Generic-group identity-based encryption: A tight impossibility result

Following the pioneering work of Boneh and Franklin (CRYPTO'01), the challenge of constructing an identity-based encryption scheme based on the Diffie-Hellman assumption remained unresolved for more than 15 years. Evidence supporting this lack of success was provided by Papakonstantinou, Rackoff and Vahlis (ePrint'12), who ruled out the existence of generic-group identity-based encryption schemes supporting an identity space of sufficiently large polynomial size. Nevertheless, the breakthrough result of Döttling and Garg (CRYPTO'17) settled this long-standing challenge via a non-generic construction. We prove a tight impossibility result for generic-group identity-based encryption, ruling out the existence of any non-trivial construction: We show that any scheme whose public parameters include npp group elements may support at most npp identities.
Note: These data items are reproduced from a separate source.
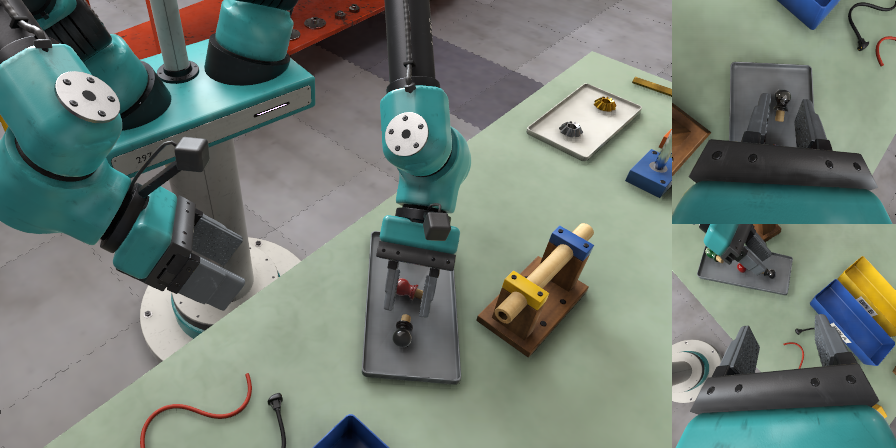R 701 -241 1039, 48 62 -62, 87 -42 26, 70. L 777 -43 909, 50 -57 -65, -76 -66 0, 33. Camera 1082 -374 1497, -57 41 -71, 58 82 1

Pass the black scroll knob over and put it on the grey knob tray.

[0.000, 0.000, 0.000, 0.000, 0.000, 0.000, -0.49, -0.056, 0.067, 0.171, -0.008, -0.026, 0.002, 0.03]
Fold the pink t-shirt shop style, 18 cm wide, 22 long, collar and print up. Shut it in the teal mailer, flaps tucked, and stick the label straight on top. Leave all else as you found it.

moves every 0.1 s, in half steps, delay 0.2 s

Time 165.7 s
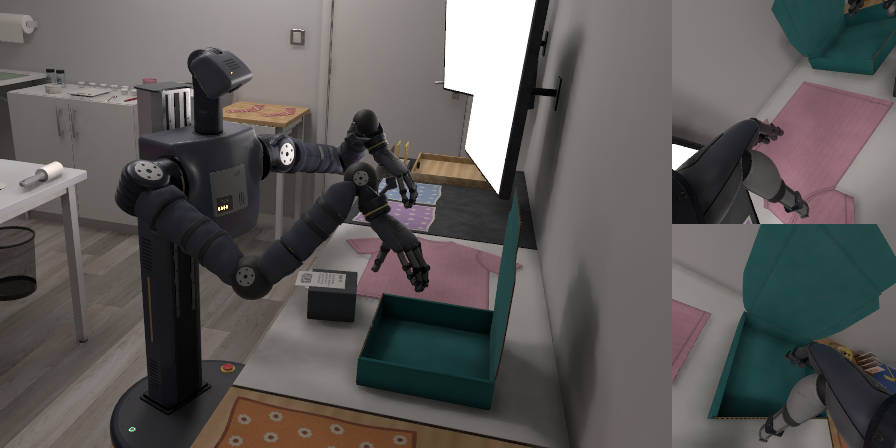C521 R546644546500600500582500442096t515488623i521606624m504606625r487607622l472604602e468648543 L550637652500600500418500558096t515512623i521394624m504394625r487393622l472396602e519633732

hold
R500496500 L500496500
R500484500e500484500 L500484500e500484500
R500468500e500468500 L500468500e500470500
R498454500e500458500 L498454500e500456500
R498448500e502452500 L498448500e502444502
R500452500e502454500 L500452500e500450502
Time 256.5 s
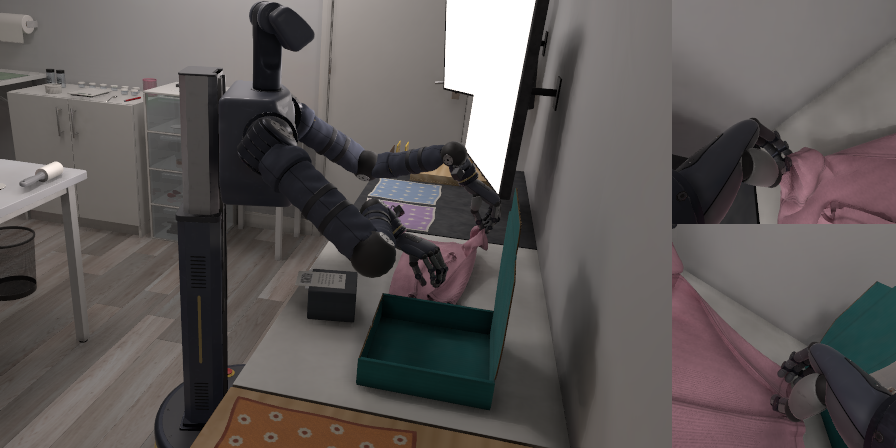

This threshold is trivially met by any generic-group public-key encryption scheme whose public keys consist of a single group element (e.g., ElGamal encryption). In the context of algebraic constructions, generic realizations are often both conceptually simpler and more efficient than non-generic ones. Thus, identifying exact thresholds for the limitations of generic groups is not only of theoretical significance but may in fact have practical implications when considering concrete security parameters.